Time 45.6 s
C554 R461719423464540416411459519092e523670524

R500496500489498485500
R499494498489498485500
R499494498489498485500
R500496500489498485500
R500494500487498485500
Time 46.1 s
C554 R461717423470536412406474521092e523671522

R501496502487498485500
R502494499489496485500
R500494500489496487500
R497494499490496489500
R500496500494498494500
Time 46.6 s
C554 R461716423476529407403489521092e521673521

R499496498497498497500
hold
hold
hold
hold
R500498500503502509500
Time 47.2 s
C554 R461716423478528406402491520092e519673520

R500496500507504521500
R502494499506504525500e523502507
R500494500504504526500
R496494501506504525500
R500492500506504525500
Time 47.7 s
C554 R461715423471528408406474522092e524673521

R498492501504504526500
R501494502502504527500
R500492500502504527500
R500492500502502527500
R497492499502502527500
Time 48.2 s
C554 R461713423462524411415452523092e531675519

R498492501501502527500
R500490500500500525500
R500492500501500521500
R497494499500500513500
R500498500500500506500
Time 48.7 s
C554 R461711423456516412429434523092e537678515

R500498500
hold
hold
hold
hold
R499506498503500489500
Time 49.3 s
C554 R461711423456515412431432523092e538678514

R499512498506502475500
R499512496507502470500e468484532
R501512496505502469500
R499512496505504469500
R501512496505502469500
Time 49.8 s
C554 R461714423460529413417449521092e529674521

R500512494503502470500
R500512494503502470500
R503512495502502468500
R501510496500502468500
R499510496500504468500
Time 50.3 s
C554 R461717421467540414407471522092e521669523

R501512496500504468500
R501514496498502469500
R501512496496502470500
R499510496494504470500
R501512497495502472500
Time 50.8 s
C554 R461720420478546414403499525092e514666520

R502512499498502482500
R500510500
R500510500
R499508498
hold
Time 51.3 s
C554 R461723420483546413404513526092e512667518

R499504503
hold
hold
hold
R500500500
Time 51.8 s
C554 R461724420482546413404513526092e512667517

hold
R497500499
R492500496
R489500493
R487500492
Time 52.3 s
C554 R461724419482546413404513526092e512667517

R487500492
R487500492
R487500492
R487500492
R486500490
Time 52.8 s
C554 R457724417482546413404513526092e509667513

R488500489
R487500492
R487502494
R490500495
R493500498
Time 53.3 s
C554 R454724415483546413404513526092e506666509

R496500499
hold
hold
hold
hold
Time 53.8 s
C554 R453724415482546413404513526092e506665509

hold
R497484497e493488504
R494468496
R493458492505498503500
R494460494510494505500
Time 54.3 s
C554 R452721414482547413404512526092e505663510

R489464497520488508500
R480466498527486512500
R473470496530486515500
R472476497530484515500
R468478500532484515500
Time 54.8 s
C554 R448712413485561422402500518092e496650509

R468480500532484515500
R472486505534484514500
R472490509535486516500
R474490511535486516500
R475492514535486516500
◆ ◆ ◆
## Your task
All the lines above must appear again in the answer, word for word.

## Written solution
Time 45.6 s
C554 R461719423464540416411459519092e523670524

R500496500489498485500
R499494498489498485500
R499494498489498485500
R500496500489498485500
R500494500487498485500
Time 46.1 s
C554 R461717423470536412406474521092e523671522

R501496502487498485500
R502494499489496485500
R500494500489496487500
R497494499490496489500
R500496500494498494500
Time 46.6 s
C554 R461716423476529407403489521092e521673521

R499496498497498497500
hold
hold
hold
hold
R500498500503502509500
Time 47.2 s
C554 R461716423478528406402491520092e519673520

R500496500507504521500
R502494499506504525500e523502507
R500494500504504526500
R496494501506504525500
R500492500506504525500
Time 47.7 s
C554 R461715423471528408406474522092e524673521

R498492501504504526500
R501494502502504527500
R500492500502504527500
R500492500502502527500
R497492499502502527500
Time 48.2 s
C554 R461713423462524411415452523092e531675519

R498492501501502527500
R500490500500500525500
R500492500501500521500
R497494499500500513500
R500498500500500506500
Time 48.7 s
C554 R461711423456516412429434523092e537678515

R500498500
hold
hold
hold
hold
R499506498503500489500
Time 49.3 s
C554 R461711423456515412431432523092e538678514

R499512498506502475500
R499512496507502470500e468484532
R501512496505502469500
R499512496505504469500
R501512496505502469500
Time 49.8 s
C554 R461714423460529413417449521092e529674521

R500512494503502470500
R500512494503502470500
R503512495502502468500
R501510496500502468500
R499510496500504468500
Time 50.3 s
C554 R461717421467540414407471522092e521669523

R501512496500504468500
R501514496498502469500
R501512496496502470500
R499510496494504470500
R501512497495502472500
Time 50.8 s
C554 R461720420478546414403499525092e514666520

R502512499498502482500
R500510500
R500510500
R499508498
hold
Time 51.3 s
C554 R461723420483546413404513526092e512667518

R499504503
hold
hold
hold
R500500500
Time 51.8 s
C554 R461724420482546413404513526092e512667517

hold
R497500499
R492500496
R489500493
R487500492
Time 52.3 s
C554 R461724419482546413404513526092e512667517

R487500492
R487500492
R487500492
R487500492
R486500490
Time 52.8 s
C554 R457724417482546413404513526092e509667513

R488500489
R487500492
R487502494
R490500495
R493500498
Time 53.3 s
C554 R454724415483546413404513526092e506666509

R496500499
hold
hold
hold
hold
Time 53.8 s
C554 R453724415482546413404513526092e506665509

hold
R497484497e493488504
R494468496
R493458492505498503500
R494460494510494505500
Time 54.3 s
C554 R452721414482547413404512526092e505663510

R489464497520488508500
R480466498527486512500
R473470496530486515500
R472476497530484515500
R468478500532484515500
Time 54.8 s
C554 R448712413485561422402500518092e496650509

R468480500532484515500
R472486505534484514500
R472490509535486516500
R474490511535486516500
R475492514535486516500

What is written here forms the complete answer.